Utilizing a makeshift studio situated inside the NIROX Foundation Sculpture Park outside Johannesburg, Duma and Becker recorded buffering juju during a two week residency. Duma characterizes their sound as “like a collage,” adding that she’ll improvise a chant while Becker experiments with instrumental loops to match the feeling. “What inspired me is that most African music is cyclical music and loops are emulating that,” says Becker. “Cyclical music is basically building on ideas that keep repeating.” Throughout buffering juju, Becker adds and peels away layers of loops to convey a sense of constant musical movement that accompanies Duma’s transformative storytelling. On opening song “leaving prison,” Duma’s vocals are supported by a stripped-down sonic backdrop that’s powered by cascading metallic percussion and sonorous stabs of kick drums, while the addition of vivacious electric guitar over plush bass on “intaka” brings a swaggering momentum to the listening experience.

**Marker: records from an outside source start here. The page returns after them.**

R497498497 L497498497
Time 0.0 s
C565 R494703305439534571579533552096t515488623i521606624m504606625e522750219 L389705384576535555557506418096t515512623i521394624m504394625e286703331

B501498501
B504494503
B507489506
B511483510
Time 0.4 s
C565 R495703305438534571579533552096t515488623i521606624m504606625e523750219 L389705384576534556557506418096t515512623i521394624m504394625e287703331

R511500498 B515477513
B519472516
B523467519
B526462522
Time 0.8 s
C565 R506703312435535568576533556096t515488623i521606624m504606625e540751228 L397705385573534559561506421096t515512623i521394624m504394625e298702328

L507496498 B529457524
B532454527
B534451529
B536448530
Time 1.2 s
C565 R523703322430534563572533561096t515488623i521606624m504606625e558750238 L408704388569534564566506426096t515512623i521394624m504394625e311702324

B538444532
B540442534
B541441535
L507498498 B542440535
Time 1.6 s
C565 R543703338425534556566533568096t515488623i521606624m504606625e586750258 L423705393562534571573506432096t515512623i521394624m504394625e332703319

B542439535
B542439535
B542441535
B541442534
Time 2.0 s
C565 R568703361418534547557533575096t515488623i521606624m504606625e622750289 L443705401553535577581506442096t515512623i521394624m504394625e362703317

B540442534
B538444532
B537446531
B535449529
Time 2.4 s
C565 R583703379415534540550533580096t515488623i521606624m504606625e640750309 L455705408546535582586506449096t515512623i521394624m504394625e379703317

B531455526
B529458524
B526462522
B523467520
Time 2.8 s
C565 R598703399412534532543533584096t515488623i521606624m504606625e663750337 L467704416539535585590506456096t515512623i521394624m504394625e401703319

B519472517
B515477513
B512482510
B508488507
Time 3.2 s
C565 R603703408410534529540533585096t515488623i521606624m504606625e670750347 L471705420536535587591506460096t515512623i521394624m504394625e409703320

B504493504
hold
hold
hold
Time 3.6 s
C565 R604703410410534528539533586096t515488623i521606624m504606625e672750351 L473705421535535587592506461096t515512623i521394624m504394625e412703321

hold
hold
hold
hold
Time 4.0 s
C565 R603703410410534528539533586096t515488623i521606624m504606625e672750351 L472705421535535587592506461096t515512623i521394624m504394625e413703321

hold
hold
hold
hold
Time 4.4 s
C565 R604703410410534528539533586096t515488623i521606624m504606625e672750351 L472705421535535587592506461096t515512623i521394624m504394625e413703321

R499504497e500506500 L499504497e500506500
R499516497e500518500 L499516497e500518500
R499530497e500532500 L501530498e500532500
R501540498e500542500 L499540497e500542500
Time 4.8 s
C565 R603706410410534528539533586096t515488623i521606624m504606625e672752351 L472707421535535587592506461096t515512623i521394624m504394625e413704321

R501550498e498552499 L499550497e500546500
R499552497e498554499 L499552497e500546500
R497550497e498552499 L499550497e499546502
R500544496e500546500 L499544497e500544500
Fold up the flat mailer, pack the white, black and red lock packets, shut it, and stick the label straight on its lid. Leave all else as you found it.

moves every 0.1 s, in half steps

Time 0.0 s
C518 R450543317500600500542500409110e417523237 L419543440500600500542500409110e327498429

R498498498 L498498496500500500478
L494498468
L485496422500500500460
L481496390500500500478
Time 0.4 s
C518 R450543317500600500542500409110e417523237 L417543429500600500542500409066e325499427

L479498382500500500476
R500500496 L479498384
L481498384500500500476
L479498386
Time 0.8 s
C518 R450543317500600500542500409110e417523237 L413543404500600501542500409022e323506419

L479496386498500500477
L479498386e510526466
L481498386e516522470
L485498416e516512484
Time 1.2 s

Towards the end of the album, the dramatic swampy funk of “khala zome” hosts lyrics that Duma explains in the liner notes are a celebration of “an unexpected turn of events and tangible connections with past lives.”

Unpacking the way she writes songs, Duma says that when she met and studied under Madosini in 2015 “it felt I was leaving a kind of prison.” She recalls being encouraged by Madosini—whom she characterizes as “like a freestyling badass MC”—to move from writing “folky R&B and very lyrical English stuff” towards embracing her ancestry and channeling more direct, chant-based vocal expression. “Around the same time, there was a big identity explosion in South Africa and ultimately globally, because that’s when the Black Lives Matter movement was happening, and a lot of things were coming to the surface that hadn’t necessarily been focal points in my life,” she says. “When I heard Madosini, I felt transported to rituals back home, like songs at home I’d never consciously connected with my song writing process. Meeting Madosini felt like an elevation, a clarity; like, OK, I’m leaving this rigid place which has served its purpose and now I’m walking into a vast space that lives outside of a speculative time complex. [The album] feeds into that: someone leaves prison and it could be me or any woman from my community at that time.”

Merch for this release:
Vinyl LP, Compact Disc (CD)

The influence of Madosini was similarly harnessed by Angel Bat Dawid, whose clarinet soars and swirls through “uveni.” In the album’s liner notes, Duma explains that the song “relates to female slavery during, before and after apartheid.” Introduced to Duma and Becker through the South African drummer Asher Simiso Gamedze, who plays on the song “Capetown” from Bat Dawid’s The Oracle, she recalls “digging deep into Madosini to understand the vibrations of this music” after hearing the track. “I tranced out to the magic and all of a sudden I completely understood how to play to Gugu’s enchanting voice. Having been in an abusive relationship in my personal life, this song really resonated with me and encouraged me so much: it’s not easy to leave toxic situations and I really hope this song will be a light to anyone in those circumstances. It’s important to make music for healing and raising and building up people for the better.”